The sell-off came against the backdrop of declining borrowing rates as investors, unnerved by another flare-up in US-China trade tension, sought the relative safety of government debt.
The yield on the benchmark 10-year US Treasury was down 3.9 basis points at 1.5136 per cent and around a one-month low, while that on the policy-sensitive two-year was off 1.4275 per cent.
US-China trade talks are scheduled to resume on Thursday, with analysts remaining dubious on the likelihood of a game-changing outcome. “We see some possibility of a truce, but a comprehensive trade deal remains unlikely,” BlackRock said in a note.
The Trump administration has said it will restrict companies from exporting American-made goods to 28 more Chinese groups, in an announcement that came three days before the visit of Liu He, Beijing’s chief trade negotiator with the US, to Washington.
Mark Haefele, chief investment officer at UBS Global Wealth Management, said he expects “only modest progress” in the talks.
“Given the recent deterioration in economic data, we retain a tactical underweight position in equities while awaiting the result,” he said.
Data released before the Wall Street open showed US core producer prices fell in September by the most in more than four years, giving the Federal Reserve more flexibility on monetary policy at its late October meeting.
In Europe, the broad Stoxx 600 benchmark and Germany’s Dax were each down 0.9 per cent, while France’s Cac 40 shed 0.9 per cent. The UK’s FTSE 100 was down a relatively milder 0.4 per cent.
Sterling weakened 0.6 per cent against the euro, hovering just off the threshold of 90p per €1, or €1.1143 per £1, as hopes of a Brexit deal at next week’s EU summit fizzled. Boris Johnson’s allies admitted on Tuesday that any hopes the UK will strike a deal with Brussels at the meeting were effectively dead.
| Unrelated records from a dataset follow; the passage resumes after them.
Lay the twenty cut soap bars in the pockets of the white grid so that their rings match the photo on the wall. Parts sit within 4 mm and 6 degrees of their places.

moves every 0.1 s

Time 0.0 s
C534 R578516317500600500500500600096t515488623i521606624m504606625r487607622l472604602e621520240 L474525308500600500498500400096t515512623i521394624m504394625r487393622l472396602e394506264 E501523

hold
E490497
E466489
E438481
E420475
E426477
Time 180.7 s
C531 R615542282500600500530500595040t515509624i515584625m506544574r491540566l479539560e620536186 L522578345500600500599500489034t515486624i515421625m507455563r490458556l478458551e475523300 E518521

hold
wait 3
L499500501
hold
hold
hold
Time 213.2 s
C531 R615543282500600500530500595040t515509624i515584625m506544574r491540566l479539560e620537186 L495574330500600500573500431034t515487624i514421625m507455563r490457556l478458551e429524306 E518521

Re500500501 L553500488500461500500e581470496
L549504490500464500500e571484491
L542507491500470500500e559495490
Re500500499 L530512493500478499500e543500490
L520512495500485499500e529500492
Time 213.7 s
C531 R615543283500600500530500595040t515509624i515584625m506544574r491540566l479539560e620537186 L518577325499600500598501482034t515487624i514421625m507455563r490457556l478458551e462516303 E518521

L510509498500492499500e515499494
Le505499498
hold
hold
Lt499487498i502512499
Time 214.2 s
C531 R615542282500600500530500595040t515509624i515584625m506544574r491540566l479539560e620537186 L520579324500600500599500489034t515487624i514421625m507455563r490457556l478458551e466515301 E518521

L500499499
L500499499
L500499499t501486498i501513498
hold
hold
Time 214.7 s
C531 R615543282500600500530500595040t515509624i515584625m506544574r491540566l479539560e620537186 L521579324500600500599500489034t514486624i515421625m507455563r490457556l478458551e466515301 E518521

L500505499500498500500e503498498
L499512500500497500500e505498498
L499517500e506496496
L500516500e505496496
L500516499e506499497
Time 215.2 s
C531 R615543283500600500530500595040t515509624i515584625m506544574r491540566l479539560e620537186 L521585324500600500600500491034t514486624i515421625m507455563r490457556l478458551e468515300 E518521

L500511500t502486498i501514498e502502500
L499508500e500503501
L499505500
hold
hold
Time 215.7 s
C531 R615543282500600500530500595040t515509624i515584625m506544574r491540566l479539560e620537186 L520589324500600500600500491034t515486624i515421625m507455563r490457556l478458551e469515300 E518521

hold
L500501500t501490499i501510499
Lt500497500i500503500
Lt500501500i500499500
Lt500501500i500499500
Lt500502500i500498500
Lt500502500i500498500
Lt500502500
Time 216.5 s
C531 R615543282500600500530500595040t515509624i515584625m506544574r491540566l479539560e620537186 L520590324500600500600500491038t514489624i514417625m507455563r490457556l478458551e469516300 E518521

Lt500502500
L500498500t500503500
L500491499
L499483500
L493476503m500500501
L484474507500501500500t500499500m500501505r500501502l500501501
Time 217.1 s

Asian markets rallied. China’s CSI 300 was up 0.6 per cent on its return following a week’s holiday. In Hong Kong, the Hang Seng index was also 0.3 per cent higher, rising from a five-week low despite four days of often violent protests after the city’s chief executive invoked a colonial era emergency law to ban demonstrators from wearing face masks.
South Korea’s Kospi rose 1.2 per cent, and technology shares outperformed across Asia, after Samsung’s third-quarter results beat forecasts.
The Turkish lira remained under pressure after US President Donald Trump threatened to “obliterate” Turkey’s economy if the country launched any operation in Syria that he considered to be “off limits”. The currency was hovering at its weakest in more than a month at TL5.81 against the US dollar.